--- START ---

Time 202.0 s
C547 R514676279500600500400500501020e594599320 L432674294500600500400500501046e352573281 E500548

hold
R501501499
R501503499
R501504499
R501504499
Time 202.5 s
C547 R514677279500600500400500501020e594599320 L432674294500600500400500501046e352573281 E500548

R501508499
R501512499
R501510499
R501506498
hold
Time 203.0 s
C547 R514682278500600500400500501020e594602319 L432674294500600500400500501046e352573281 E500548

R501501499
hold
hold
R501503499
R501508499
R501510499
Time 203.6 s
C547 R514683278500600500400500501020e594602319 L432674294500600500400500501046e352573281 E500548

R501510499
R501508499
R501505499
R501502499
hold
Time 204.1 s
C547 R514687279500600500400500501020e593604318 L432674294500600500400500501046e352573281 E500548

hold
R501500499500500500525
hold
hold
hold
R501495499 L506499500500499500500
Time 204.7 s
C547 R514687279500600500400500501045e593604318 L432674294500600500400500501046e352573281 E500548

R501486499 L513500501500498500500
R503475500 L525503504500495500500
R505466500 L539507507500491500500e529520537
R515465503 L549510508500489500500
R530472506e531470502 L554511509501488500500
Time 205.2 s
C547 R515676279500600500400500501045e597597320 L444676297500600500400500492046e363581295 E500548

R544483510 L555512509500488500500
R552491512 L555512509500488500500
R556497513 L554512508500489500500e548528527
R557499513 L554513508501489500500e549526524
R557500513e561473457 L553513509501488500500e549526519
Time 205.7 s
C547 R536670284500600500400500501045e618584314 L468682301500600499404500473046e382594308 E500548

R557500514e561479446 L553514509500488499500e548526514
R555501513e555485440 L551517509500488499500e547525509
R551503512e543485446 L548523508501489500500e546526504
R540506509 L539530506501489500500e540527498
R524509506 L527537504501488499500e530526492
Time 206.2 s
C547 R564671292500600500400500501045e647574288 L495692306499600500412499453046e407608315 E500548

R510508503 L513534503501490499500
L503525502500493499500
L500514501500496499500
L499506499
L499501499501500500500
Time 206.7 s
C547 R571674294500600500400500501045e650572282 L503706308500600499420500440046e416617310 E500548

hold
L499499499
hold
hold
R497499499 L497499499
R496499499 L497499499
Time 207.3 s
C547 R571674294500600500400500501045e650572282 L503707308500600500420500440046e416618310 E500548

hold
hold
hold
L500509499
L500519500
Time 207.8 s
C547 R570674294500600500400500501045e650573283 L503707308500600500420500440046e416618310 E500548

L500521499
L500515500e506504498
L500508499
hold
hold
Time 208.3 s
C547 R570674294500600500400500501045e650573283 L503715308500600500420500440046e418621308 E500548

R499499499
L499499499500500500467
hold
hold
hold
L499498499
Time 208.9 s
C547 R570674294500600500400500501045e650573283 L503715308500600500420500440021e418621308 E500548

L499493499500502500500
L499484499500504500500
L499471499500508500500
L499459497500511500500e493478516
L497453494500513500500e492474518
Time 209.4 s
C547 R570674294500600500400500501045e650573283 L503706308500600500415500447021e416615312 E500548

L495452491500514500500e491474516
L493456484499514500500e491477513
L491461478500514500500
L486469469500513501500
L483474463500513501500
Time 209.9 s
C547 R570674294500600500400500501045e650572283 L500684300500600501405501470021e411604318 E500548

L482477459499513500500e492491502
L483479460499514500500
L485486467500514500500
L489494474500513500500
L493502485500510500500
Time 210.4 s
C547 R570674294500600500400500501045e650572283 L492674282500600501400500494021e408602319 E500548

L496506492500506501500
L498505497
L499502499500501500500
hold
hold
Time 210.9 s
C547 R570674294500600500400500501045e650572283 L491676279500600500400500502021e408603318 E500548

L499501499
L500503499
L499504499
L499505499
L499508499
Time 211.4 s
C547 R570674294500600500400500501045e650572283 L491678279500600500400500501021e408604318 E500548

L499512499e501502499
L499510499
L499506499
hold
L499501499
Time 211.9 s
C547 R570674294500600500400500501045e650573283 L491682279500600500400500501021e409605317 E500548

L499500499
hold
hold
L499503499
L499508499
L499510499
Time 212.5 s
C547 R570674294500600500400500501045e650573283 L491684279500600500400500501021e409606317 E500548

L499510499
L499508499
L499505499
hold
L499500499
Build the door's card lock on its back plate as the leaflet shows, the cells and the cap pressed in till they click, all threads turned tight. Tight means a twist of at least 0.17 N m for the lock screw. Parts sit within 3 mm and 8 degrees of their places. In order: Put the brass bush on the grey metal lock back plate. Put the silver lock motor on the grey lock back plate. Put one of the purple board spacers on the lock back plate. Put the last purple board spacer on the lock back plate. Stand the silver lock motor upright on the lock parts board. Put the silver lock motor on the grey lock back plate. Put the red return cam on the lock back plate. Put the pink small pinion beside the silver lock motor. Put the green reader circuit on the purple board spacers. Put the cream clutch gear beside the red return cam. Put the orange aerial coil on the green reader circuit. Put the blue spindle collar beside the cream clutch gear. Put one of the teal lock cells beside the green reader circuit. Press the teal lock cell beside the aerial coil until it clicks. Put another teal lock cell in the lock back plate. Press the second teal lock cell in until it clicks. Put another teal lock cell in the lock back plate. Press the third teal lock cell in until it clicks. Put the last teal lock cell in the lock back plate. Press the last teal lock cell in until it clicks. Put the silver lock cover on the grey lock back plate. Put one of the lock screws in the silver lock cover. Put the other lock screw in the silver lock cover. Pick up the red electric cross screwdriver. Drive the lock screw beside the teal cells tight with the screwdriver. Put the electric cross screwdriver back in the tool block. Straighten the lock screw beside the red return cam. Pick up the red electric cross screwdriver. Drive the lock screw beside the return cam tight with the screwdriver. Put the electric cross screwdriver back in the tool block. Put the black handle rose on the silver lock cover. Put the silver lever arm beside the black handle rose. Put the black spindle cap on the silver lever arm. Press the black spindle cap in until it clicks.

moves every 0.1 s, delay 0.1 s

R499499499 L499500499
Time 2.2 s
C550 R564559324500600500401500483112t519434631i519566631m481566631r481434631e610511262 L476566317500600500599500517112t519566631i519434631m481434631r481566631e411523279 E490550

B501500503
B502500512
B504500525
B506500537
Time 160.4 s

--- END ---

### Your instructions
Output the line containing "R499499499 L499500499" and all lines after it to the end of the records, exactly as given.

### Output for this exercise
R499499499 L499500499
Time 2.2 s
C550 R564559324500600500401500483112t519434631i519566631m481566631r481434631e610511262 L476566317500600500599500517112t519566631i519434631m481434631r481566631e411523279 E490550

B501500503
B502500512
B504500525
B506500537
Time 160.4 s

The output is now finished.